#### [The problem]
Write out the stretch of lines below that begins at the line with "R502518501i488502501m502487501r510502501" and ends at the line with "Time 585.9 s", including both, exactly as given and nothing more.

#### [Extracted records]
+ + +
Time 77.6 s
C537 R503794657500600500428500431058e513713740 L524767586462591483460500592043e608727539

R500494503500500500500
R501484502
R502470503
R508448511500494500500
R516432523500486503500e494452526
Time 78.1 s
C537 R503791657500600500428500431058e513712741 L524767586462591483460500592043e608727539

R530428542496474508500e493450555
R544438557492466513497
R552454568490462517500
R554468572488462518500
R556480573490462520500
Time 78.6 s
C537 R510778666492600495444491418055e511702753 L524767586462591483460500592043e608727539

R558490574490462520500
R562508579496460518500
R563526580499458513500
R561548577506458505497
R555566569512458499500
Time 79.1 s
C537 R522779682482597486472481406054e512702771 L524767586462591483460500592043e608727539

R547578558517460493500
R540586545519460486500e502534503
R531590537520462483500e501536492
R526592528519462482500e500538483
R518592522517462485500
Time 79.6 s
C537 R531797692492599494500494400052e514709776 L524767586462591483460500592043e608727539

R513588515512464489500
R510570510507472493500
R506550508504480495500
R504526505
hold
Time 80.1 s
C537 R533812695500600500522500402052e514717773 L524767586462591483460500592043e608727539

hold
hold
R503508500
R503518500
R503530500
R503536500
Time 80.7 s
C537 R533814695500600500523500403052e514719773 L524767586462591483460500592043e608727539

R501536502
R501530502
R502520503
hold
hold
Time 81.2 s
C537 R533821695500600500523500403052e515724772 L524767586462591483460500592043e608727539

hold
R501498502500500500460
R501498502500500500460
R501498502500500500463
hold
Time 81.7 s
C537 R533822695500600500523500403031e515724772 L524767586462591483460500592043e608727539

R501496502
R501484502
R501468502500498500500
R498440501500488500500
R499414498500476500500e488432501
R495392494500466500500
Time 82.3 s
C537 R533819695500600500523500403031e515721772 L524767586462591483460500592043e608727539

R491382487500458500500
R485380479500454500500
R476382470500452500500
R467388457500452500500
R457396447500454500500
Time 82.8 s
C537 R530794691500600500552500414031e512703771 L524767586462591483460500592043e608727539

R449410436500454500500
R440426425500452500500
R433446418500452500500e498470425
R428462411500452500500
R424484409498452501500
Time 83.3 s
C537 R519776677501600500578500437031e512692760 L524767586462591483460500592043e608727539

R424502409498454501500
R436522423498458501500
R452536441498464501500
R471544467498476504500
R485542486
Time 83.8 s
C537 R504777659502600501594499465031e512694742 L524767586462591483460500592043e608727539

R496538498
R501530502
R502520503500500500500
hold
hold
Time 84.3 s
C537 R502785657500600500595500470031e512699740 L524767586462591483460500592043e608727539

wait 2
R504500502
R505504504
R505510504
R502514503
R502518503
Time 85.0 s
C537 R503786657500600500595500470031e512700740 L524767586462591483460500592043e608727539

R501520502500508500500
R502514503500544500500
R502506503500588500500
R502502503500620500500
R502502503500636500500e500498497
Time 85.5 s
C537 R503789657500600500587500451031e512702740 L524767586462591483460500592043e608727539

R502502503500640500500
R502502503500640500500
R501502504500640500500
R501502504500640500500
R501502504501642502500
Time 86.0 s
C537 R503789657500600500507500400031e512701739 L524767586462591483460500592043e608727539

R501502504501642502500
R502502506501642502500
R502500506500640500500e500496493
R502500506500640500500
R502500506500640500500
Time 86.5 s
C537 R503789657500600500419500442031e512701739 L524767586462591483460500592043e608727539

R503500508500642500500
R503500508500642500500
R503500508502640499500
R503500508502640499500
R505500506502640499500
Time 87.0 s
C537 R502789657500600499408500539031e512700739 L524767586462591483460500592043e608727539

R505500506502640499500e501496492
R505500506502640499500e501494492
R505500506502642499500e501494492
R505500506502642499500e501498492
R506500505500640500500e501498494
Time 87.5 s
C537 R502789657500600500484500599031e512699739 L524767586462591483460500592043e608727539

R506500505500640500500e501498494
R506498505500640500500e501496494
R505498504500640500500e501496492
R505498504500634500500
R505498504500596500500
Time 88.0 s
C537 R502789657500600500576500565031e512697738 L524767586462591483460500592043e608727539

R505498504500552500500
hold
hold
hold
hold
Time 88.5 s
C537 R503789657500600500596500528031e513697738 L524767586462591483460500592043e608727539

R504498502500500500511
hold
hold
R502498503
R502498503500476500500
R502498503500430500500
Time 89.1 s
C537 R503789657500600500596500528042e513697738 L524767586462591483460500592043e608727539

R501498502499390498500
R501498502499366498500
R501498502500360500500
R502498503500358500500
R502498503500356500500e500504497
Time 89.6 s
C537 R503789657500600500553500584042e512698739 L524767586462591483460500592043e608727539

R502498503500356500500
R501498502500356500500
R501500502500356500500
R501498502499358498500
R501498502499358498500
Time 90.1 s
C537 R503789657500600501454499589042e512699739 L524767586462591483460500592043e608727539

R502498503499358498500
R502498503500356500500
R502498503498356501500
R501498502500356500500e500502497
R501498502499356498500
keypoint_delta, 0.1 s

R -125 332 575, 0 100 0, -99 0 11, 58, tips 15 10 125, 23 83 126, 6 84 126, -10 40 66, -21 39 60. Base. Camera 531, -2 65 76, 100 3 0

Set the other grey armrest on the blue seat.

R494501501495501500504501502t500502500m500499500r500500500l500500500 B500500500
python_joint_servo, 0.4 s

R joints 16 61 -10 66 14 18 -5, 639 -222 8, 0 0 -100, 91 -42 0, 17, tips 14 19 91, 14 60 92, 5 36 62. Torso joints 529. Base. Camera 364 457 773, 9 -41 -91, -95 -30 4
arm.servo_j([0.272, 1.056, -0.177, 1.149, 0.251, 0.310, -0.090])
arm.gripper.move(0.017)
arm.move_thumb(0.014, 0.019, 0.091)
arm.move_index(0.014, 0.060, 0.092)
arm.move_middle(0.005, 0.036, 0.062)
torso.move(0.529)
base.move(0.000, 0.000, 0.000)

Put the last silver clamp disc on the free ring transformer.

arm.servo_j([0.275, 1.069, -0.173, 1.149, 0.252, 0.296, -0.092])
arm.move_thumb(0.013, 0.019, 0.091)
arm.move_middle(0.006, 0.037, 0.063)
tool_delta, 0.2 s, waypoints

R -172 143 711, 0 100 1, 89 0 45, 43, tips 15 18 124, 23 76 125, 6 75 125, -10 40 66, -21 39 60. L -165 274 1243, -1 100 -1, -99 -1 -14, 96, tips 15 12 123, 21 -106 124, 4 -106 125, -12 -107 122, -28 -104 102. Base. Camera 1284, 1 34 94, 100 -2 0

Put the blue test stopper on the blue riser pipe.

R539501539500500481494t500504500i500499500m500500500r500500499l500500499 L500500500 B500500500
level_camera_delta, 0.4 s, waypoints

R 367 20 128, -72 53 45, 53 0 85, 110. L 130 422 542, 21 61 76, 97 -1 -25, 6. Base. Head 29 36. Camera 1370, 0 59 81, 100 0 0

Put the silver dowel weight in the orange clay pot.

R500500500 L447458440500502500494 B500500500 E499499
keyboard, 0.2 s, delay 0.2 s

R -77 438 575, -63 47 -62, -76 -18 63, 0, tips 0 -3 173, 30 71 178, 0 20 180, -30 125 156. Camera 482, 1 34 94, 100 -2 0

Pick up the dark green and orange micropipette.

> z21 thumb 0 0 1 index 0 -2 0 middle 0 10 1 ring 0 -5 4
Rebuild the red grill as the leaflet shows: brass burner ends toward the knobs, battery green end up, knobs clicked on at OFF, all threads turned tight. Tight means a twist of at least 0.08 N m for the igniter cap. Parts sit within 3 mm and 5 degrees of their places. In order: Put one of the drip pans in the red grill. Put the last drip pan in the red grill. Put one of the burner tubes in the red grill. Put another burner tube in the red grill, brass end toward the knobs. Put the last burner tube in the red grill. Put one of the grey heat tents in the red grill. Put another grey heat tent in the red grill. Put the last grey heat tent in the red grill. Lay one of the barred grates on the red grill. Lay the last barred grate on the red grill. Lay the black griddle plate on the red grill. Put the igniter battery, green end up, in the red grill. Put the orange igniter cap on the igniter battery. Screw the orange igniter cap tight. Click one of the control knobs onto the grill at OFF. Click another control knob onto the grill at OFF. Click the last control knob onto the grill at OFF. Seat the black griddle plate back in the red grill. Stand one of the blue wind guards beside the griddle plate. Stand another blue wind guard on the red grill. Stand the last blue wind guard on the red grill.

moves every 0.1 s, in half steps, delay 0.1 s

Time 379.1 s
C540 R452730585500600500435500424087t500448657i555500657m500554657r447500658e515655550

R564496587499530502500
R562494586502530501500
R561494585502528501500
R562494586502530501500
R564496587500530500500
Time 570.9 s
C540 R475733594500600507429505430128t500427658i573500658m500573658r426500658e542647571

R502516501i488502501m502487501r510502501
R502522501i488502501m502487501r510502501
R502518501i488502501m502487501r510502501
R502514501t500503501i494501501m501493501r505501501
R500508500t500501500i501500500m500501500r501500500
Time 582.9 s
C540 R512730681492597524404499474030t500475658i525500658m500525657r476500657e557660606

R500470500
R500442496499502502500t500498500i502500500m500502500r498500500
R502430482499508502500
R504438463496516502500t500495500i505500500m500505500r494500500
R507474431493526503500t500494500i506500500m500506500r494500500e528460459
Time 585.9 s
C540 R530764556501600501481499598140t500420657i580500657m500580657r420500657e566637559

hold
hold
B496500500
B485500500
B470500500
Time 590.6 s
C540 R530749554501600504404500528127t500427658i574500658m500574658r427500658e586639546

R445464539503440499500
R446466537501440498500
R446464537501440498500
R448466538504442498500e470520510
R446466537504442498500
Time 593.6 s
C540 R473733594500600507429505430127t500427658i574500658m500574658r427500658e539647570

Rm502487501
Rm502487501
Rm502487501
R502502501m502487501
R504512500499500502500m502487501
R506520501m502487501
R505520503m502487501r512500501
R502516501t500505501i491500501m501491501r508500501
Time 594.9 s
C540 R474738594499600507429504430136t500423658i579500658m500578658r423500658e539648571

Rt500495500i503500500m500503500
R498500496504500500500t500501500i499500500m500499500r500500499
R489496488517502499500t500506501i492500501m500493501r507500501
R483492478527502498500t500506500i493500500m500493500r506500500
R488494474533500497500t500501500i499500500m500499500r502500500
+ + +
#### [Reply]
R502518501i488502501m502487501r510502501
R502514501t500503501i494501501m501493501r505501501
R500508500t500501500i501500500m500501500r501500500
Time 582.9 s
C540 R512730681492597524404499474030t500475658i525500658m500525657r476500657e557660606

R500470500
R500442496499502502500t500498500i502500500m500502500r498500500
R502430482499508502500
R504438463496516502500t500495500i505500500m500505500r494500500
R507474431493526503500t500494500i506500500m500506500r494500500e528460459
Time 585.9 s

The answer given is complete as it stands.